Handcuffed and in the back of a police cruiser, Aaron Henson wracked his brain trying to figure out how a simple speeding violation had led to his arrest.
The answer from the Colorado State Patrol stunned him. Henson never returned the DVD he'd checked out of the Littleton library, and there was a warrant out for his arrest.
"I was just shocked," he said. "I was like 'What? I've got a what now?'"
After spending eight hours in a county jail, during which time he was fingerprinted, photographed and booked, Henson's father bailed him out. He had tried calling his mother for help, but she didn't seem to believe him, telling Henson there was no "book police."
But indeed there is. Towns across the county, frustrated with trying to replace wayward materials on a shoestring budget, have turned to issuing citations, court appearances, even reporting the offending library patron to their credit bureaus.
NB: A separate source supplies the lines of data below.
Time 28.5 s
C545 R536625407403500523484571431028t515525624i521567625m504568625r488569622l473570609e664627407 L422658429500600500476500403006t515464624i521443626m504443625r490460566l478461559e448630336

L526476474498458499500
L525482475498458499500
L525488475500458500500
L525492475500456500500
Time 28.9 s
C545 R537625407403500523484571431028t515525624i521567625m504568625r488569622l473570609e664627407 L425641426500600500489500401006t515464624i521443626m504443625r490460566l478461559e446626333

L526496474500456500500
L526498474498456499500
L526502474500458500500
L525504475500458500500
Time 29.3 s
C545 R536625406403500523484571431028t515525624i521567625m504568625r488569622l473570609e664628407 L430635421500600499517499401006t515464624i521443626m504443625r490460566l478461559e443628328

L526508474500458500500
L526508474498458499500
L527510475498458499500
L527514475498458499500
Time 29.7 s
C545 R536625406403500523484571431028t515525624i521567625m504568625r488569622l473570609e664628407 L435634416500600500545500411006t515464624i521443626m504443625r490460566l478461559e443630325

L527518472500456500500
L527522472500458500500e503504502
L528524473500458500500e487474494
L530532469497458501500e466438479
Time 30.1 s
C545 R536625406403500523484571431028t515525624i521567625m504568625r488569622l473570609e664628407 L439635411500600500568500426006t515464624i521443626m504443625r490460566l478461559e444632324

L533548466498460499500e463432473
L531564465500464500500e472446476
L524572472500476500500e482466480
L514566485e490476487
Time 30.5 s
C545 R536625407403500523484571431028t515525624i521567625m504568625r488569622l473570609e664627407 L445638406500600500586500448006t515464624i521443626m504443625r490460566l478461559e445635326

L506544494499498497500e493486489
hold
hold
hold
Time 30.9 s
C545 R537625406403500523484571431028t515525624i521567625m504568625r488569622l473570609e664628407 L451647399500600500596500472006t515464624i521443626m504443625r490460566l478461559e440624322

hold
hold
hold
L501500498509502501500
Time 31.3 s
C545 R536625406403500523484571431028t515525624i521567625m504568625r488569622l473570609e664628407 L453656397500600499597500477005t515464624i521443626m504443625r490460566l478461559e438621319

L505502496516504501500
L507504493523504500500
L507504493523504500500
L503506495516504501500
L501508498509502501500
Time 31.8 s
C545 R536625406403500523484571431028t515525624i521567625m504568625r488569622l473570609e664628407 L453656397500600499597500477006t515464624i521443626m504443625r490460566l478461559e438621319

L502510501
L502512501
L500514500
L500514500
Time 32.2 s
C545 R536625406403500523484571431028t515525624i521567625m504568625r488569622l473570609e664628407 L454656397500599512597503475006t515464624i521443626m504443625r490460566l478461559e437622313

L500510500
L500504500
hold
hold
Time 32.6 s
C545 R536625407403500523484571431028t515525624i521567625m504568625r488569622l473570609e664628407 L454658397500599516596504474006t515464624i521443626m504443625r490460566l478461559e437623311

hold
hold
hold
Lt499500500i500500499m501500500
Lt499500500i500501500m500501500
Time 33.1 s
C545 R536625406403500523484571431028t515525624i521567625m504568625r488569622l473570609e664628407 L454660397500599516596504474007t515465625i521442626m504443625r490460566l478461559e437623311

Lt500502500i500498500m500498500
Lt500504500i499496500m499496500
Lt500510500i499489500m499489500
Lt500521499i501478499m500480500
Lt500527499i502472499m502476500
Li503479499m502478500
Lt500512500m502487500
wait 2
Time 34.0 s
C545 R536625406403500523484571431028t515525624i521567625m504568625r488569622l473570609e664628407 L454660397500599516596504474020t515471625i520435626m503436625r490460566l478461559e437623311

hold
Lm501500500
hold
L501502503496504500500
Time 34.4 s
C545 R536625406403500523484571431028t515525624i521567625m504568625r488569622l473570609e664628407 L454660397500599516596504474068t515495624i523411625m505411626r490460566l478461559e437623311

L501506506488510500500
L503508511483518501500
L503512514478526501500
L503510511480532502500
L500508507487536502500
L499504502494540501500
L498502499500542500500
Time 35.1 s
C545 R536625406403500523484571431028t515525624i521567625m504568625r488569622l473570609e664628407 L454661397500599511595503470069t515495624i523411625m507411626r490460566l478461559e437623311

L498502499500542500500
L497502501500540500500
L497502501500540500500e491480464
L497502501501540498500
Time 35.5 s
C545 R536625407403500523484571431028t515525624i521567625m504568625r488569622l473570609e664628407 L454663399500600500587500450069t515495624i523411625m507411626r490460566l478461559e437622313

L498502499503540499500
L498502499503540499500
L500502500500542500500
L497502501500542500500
City spokeswoman Kelli Narde said Littleton lost $7,800 in lost library materials in 2009, including Henson's DVD. They issued 81 summonses for failure to return library materials, she said. "And 80 of them were resolved without a problem."
The offending DVD? "House of the Flying Daggers," a 2004 Chinese film valued at around $31.45 by the Littleton-Bemis Public Library -- just a little higher than the city's $30 threshold for getting the legal system involved. Henson checked it out in 2004, left it with a friend to watch and forgot about it.